Considering seeking guidance from a chatbot? A recent study cautions that the responses provided may differ based on the perceived ethnicity of the user’s name.
A research paper from Stanford Law School reveals disparities in responses generated by chatbots such as OpenAI’s ChatGPT 4 and Google AI’s PaLM-2, depending on the racial and gender associations of the names used. For instance, a chatbot may recommend a salary of \(79,375 for a lawyer named Tamika, whereas the same role attributed to a name like Todd could result in a suggested salary of \)82,485.
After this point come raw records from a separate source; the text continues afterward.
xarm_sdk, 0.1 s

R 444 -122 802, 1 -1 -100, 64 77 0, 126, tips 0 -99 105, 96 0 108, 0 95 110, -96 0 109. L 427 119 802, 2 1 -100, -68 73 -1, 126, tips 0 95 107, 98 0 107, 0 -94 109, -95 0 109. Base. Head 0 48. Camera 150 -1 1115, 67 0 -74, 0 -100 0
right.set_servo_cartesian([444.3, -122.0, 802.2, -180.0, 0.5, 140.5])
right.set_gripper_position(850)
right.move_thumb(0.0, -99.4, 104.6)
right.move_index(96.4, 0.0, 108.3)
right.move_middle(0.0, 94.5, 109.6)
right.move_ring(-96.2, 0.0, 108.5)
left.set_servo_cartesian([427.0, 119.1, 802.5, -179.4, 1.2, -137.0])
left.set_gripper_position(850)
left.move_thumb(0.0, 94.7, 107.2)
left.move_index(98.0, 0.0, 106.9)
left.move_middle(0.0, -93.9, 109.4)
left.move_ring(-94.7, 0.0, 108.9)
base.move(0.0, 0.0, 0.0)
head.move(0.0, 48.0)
The study underscores the potential risks associated with these biases, particularly as businesses integrate artificial intelligence into their daily interactions, both internally and externally through customer-facing chatbots.
The research, conducted recently, explored biases in AI chatbot advice across various scenarios to identify potential stereotypes in decision-making processes. The scenarios included inquiries about spending decisions for purchasing items like houses, bikes, and cars, predictions on chess match outcomes, election candidate success rates, athlete rankings, and salary recommendations for job candidates.
The findings indicated prevalent biases that disadvantaged Black individuals and women across most scenarios, except for assessments related to basketball player positions, which exhibited biases in favor of Black athletes.
The study suggests that AI models tend to reflect common stereotypes ingrained in the data they are trained on, influencing their recommendations.
In response to the findings, Tim Vandeborne, a teacher at Buckeye Career Center, highlighted a specific prompt presented to ChatGPT.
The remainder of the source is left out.